- Born: 10 July 1982 (age 43) Guangzhou, Guangdong, China
- Occupation: Singer
- Years active: 2006–present

Chinese name
- Traditional Chinese: 海鳴威
- Simplified Chinese: 海鸣威

Standard Mandarin
- Hanyu Pinyin: Hǎi Míngwēi
- Musical career
- Origin: Guangzhou, Guangdong
- Labels: Emperor Entertainment Group (China)
- Website: Baidu Ocean

= Ocean Hai =

Hai Mingwei (海鸣威 (Hǎi Míngwēi); born 10 July 1982), Ocean Hai, is a Chinese musical artist.

==Biography==
He came in first place in the singing contest "New Idol" in 2000, then was champion of the National Hip-Hop contest in 2002. In 2005, he was invited by Jacky Cheung as a special guest to the music drama "Xue Lang Hu", in which, he himself played seven roles.
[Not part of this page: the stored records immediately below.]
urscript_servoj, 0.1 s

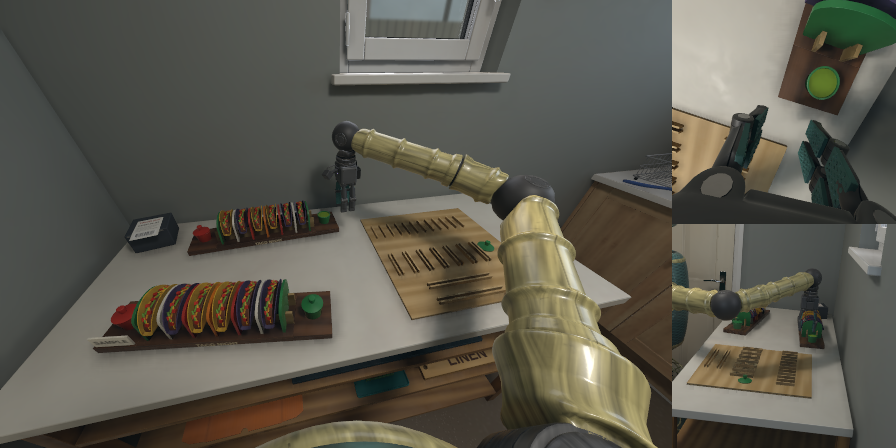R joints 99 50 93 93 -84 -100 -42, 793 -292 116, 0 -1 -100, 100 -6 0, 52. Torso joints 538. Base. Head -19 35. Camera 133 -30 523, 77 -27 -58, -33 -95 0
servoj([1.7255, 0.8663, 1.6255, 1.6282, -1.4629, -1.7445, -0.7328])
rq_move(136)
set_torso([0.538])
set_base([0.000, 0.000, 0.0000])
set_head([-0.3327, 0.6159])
Finally in 2006, he signed a contract with EEG after he came second in the CCTV program "Meng Xiang Zhong Guo" . On May 19, 2007, he released his first album "Dance Dance Dance", of which the main song is called "Lao Ren Yu Hai". His Chinese name is similar to Hemingway (海明威). Ocean Hai is managed by the Emperor Entertainment Group.